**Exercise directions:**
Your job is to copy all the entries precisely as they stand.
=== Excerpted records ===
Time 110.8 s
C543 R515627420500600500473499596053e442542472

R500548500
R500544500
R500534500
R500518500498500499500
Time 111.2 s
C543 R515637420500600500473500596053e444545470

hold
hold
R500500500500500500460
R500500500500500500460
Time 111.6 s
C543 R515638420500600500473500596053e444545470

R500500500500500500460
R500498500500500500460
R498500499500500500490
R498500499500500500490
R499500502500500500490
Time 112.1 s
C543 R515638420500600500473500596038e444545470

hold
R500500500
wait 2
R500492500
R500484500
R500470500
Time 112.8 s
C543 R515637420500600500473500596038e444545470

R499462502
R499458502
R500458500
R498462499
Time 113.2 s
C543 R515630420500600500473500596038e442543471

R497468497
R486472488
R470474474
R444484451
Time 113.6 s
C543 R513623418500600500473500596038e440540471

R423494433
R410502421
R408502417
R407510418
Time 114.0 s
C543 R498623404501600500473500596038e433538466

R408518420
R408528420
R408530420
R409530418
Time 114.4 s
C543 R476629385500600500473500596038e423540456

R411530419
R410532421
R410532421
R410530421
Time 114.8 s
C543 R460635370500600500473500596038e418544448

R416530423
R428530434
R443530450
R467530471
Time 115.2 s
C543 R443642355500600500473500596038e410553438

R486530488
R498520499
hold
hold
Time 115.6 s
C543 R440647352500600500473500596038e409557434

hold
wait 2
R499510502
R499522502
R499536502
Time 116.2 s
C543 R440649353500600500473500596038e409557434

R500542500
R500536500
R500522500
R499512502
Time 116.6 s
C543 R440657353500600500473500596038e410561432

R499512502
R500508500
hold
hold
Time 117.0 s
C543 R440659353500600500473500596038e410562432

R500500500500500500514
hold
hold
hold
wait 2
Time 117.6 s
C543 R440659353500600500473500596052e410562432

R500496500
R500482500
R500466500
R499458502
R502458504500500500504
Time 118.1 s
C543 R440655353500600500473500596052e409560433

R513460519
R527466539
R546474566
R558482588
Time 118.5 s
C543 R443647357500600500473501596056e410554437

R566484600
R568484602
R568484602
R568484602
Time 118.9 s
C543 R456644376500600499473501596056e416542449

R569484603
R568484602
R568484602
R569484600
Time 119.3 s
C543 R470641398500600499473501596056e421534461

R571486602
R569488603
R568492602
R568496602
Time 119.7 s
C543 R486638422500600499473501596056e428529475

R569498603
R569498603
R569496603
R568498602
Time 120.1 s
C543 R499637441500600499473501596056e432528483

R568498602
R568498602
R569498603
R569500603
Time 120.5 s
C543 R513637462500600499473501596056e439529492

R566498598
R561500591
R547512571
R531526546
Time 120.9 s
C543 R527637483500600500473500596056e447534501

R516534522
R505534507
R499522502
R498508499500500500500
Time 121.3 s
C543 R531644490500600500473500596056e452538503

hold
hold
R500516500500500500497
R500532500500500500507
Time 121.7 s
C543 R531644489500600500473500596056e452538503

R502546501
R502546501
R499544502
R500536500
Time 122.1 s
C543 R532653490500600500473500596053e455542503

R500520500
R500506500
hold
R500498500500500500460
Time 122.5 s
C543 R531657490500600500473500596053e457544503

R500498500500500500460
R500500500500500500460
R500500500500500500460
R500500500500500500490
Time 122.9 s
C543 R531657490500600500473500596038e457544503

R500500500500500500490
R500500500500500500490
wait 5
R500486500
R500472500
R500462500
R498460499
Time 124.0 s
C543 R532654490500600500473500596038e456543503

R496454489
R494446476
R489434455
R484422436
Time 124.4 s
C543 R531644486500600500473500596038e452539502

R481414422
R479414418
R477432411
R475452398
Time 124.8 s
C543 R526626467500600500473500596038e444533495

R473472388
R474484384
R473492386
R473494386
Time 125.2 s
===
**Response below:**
Time 110.8 s
C543 R515627420500600500473499596053e442542472

R500548500
R500544500
R500534500
R500518500498500499500
Time 111.2 s
C543 R515637420500600500473500596053e444545470

hold
hold
R500500500500500500460
R500500500500500500460
Time 111.6 s
C543 R515638420500600500473500596053e444545470

R500500500500500500460
R500498500500500500460
R498500499500500500490
R498500499500500500490
R499500502500500500490
Time 112.1 s
C543 R515638420500600500473500596038e444545470

hold
R500500500
wait 2
R500492500
R500484500
R500470500
Time 112.8 s
C543 R515637420500600500473500596038e444545470

R499462502
R499458502
R500458500
R498462499
Time 113.2 s
C543 R515630420500600500473500596038e442543471

R497468497
R486472488
R470474474
R444484451
Time 113.6 s
C543 R513623418500600500473500596038e440540471

R423494433
R410502421
R408502417
R407510418
Time 114.0 s
C543 R498623404501600500473500596038e433538466

R408518420
R408528420
R408530420
R409530418
Time 114.4 s
C543 R476629385500600500473500596038e423540456

R411530419
R410532421
R410532421
R410530421
Time 114.8 s
C543 R460635370500600500473500596038e418544448

R416530423
R428530434
R443530450
R467530471
Time 115.2 s
C543 R443642355500600500473500596038e410553438

R486530488
R498520499
hold
hold
Time 115.6 s
C543 R440647352500600500473500596038e409557434

hold
wait 2
R499510502
R499522502
R499536502
Time 116.2 s
C543 R440649353500600500473500596038e409557434

R500542500
R500536500
R500522500
R499512502
Time 116.6 s
C543 R440657353500600500473500596038e410561432

R499512502
R500508500
hold
hold
Time 117.0 s
C543 R440659353500600500473500596038e410562432

R500500500500500500514
hold
hold
hold
wait 2
Time 117.6 s
C543 R440659353500600500473500596052e410562432

R500496500
R500482500
R500466500
R499458502
R502458504500500500504
Time 118.1 s
C543 R440655353500600500473500596052e409560433

R513460519
R527466539
R546474566
R558482588
Time 118.5 s
C543 R443647357500600500473501596056e410554437

R566484600
R568484602
R568484602
R568484602
Time 118.9 s
C543 R456644376500600499473501596056e416542449

R569484603
R568484602
R568484602
R569484600
Time 119.3 s
C543 R470641398500600499473501596056e421534461

R571486602
R569488603
R568492602
R568496602
Time 119.7 s
C543 R486638422500600499473501596056e428529475

R569498603
R569498603
R569496603
R568498602
Time 120.1 s
C543 R499637441500600499473501596056e432528483

R568498602
R568498602
R569498603
R569500603
Time 120.5 s
C543 R513637462500600499473501596056e439529492

R566498598
R561500591
R547512571
R531526546
Time 120.9 s
C543 R527637483500600500473500596056e447534501

R516534522
R505534507
R499522502
R498508499500500500500
Time 121.3 s
C543 R531644490500600500473500596056e452538503

hold
hold
R500516500500500500497
R500532500500500500507
Time 121.7 s
C543 R531644489500600500473500596056e452538503

R502546501
R502546501
R499544502
R500536500
Time 122.1 s
C543 R532653490500600500473500596053e455542503

R500520500
R500506500
hold
R500498500500500500460
Time 122.5 s
C543 R531657490500600500473500596053e457544503

R500498500500500500460
R500500500500500500460
R500500500500500500460
R500500500500500500490
Time 122.9 s
C543 R531657490500600500473500596038e457544503

R500500500500500500490
R500500500500500500490
wait 5
R500486500
R500472500
R500462500
R498460499
Time 124.0 s
C543 R532654490500600500473500596038e456543503

R496454489
R494446476
R489434455
R484422436
Time 124.4 s
C543 R531644486500600500473500596038e452539502

R481414422
R479414418
R477432411
R475452398
Time 124.8 s
C543 R526626467500600500473500596038e444533495

R473472388
R474484384
R473492386
R473494386
Time 125.2 s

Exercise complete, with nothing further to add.